Background: The echinocandins are an important class of antifungal agents, but are administered once
daily by intravenous (IV) infusion. An echinocandin that could be administered once weekly could
facilitate earlier hospital discharges and could expand usage to indications where daily infusions are
impractical. Biafungin is a highly stable echinocandin for once-weekly IV administration. The compound
was found to have a spectrum of activity and potency comparable to other echinocandins. In
chimpanzees single dose pharmacokinetics of IV and orally administered biafungin were compared to IV
anidulafungin, which has the longest half-life (T1/2) of the approved echinocandins.

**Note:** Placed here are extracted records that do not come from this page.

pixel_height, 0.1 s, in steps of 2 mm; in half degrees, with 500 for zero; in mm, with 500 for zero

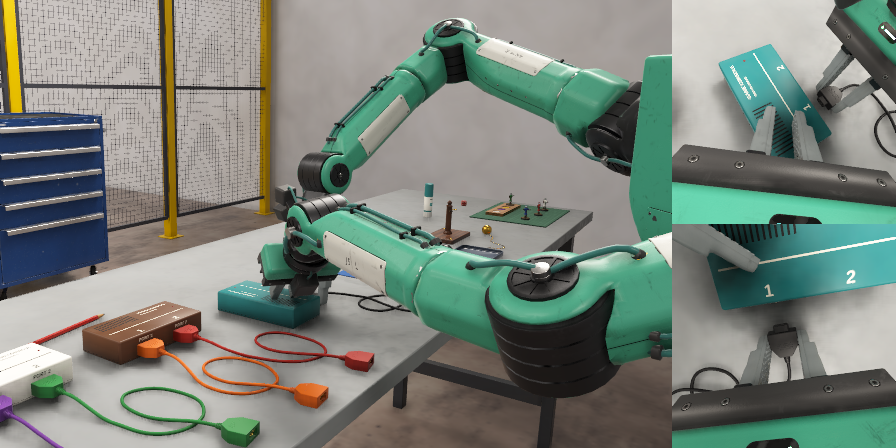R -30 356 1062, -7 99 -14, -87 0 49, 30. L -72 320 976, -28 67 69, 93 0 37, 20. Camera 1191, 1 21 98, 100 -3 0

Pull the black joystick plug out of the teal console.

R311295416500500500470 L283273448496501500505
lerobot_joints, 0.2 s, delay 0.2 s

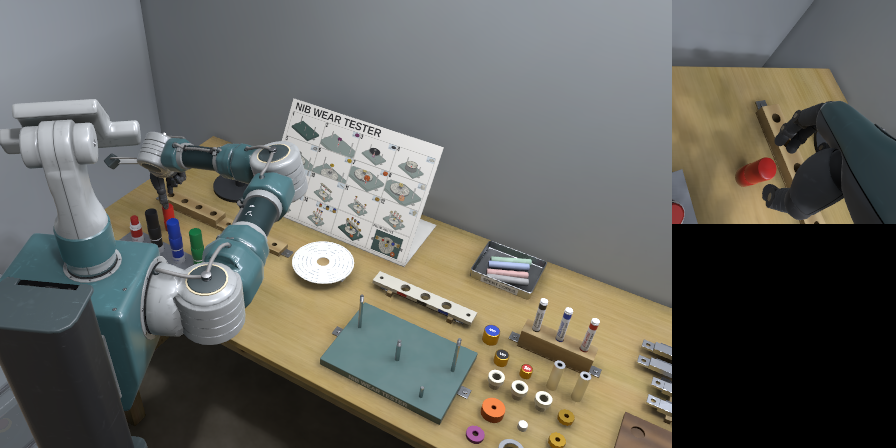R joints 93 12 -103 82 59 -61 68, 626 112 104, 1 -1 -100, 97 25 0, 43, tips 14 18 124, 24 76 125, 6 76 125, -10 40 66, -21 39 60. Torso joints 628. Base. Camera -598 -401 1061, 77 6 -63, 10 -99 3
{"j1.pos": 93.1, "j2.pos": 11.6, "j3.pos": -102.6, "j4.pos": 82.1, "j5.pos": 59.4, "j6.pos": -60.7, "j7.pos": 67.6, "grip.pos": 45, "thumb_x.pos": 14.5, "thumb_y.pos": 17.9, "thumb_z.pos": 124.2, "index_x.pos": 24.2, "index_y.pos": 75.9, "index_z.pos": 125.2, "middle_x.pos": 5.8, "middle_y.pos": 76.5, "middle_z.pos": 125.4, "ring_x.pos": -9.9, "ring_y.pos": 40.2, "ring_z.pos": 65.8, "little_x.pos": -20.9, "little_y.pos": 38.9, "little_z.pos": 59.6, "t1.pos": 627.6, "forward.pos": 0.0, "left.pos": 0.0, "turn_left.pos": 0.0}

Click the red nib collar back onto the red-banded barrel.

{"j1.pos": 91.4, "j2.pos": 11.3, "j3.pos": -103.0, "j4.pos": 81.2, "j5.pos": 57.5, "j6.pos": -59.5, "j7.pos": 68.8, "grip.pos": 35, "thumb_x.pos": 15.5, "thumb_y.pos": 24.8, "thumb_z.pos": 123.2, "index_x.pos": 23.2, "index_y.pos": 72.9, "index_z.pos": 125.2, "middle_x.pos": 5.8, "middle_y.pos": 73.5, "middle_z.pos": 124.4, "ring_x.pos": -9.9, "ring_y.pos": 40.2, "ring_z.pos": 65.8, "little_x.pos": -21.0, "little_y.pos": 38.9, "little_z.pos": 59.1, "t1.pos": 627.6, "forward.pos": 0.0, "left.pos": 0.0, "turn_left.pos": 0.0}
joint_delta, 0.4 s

Methods: The pharmacokinetics of biafungin and anidulafungin were compared in Pan troglodytes. Six
healthy adult female chimpanzees (three groups of two) received a single dose of either IV biafungin (1.0
mg/kg, 1 h infusion), oral biafungin (10 mg/kg, bolus gavage), or IV anidulafungin (1.0 mg/kg, 1 h
infusion). Blood draws were collected over 22 days in animals receiving biafungin and over 10 days for
anidulafungin. Quantifications of biafungin and anidulafungin were performed using qualified LC/MS/MS
and LC/MS methods, respectively. Pharmacokinetic parameters were calculated using
Results: After IV administration, the T1/2 and clearance for biafungin in the chimpanzee were 81 h and
3.41 mL/h/kg, whereas for anidulafungin the observed values were 30 h and 25.2 mL/h/kg, respectively.
The oral bioavailability of biafungin was 4.5%, but exposures were high (AUC0-inf of ~137,000 ng*h/mL)
and persisted after a single dose. The apparent T1/2 after oral administration was longer than after IV
administration (99 h vs 81 h). The Tmax after oral administration occurred late (24 h).
Conclusions: Biafungin has a T1/2 nearly 3-fold longer and a clearance over 7-fold slower than those for
anidulafungin in the chimpanzee. Despite a low oral bioavailability, slow clearance leads to high AUCs
after a single oral dose. These results suggest that biafungin could potentially be administered in
patients once weekly as an IV infusion, enabling earlier hospital discharges and expansion of use to
situations where daily infusion is impractical.